Adilson Batista Borges Filho
INTRODUÇÃO
Atualmente existem muitas teorias concernentes a formação do A.T, para estudar esse assunto é preciso cautela na escolha das fontes literárias. Duas observações são necessárias para introduzir esse assunto, em primeiro lugar, o Antigo Testamento, em termos de escritos, está mais distantes de nós comparando com o Novo Testamento, além disso, o Antigo Testamento possui menos manuscritos conservados do que o Novo Testamento.
Esse breve artigo aborda argumentos internos sobre a veracidade da bíblia. Apresenta também questionamentos que surgiram a respeito da autenticidade do Antigo Testamento. Fala ainda sobre a tradução da Septuaginta, Antiga Latina e Vulgata Latina e aborda também sobre os fatos históricos e as produções literárias do período interbíblico.
Em seguida, mostra o proveito que a Igreja Romana extraiu acrescentando os apócrifos no cânon bíblico, bem como as reações e movimentos provenientes do abuso da igreja. Por fim, é falado sobre a crítica textual que iniciou após o Concílio de Trento.
EVIDÊNCIAS INTERNAS DA VERACIDADE DO ANTIGO TESTAMENTO
A própria Bíblia fornece para evidências internas da inspiração bíblica, para isso, é importante sabermos como a Bíblia interpreta a própria Bíblia a respeito da inerrância veteotestamentária.

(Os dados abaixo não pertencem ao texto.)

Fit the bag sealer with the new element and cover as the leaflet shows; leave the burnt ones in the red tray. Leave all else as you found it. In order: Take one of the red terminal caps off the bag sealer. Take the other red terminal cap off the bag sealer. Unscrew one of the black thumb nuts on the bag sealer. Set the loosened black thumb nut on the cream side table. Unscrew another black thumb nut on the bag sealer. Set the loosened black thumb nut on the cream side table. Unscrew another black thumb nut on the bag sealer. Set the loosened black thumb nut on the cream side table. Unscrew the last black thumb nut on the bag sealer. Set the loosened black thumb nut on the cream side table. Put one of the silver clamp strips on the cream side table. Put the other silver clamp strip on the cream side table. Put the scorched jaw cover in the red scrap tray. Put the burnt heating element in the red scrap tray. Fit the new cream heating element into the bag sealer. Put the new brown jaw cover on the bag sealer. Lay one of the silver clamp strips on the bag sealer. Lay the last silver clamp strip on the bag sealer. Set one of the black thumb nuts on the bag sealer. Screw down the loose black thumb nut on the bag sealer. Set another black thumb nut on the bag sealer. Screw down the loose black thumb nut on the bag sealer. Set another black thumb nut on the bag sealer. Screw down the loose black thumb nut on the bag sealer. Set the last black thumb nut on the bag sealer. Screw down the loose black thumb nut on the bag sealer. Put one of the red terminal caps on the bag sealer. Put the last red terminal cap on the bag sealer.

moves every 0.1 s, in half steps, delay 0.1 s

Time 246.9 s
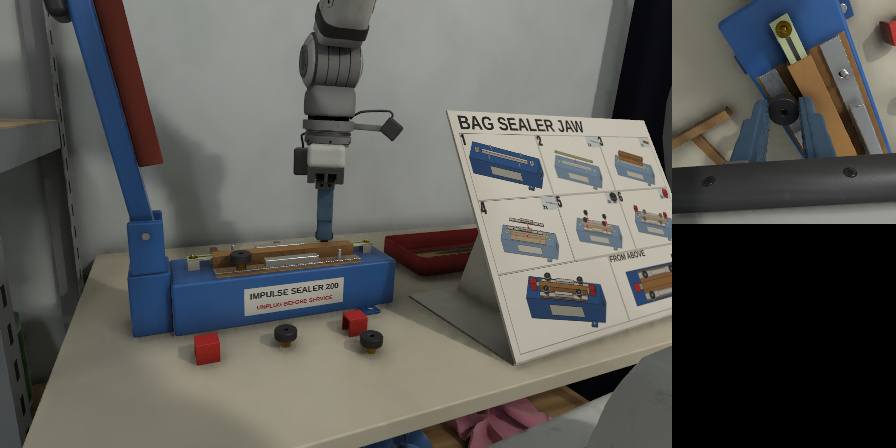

Os israelitas, a saber, os profetas (Elias, Elizeu, etc) e líderes escolhidos por Deus, como Josué, já consideravam o Antigo Testamento como Escrituras provenientes de Deus e toda a nação submetia-se a estas leis.
Quando a nação de Israel pecava, os profetas exortavam aos desobedientes dizendo em nome de Deus, que eles haviam desobedecido a lei de Moisés. Os profetas acreditavam que as leis do Pentateuco eram provenientes de Deus.
No Novo Testamento, os escritores citavam com frequência o Antigo Testamento. O Evangelho de Mateus, escrito para judeus, inicia com uma genealogia iniciada em Abraão até Jesus, a fim de mostrar para os judeus que o Messias estava presente entre eles. O Próprio Jesus também atribuiu valor canônico ao Antigo Testamento (Lc 24:27), e por diversas vezes ele fez isso, em especial quando confrontava os fariseus.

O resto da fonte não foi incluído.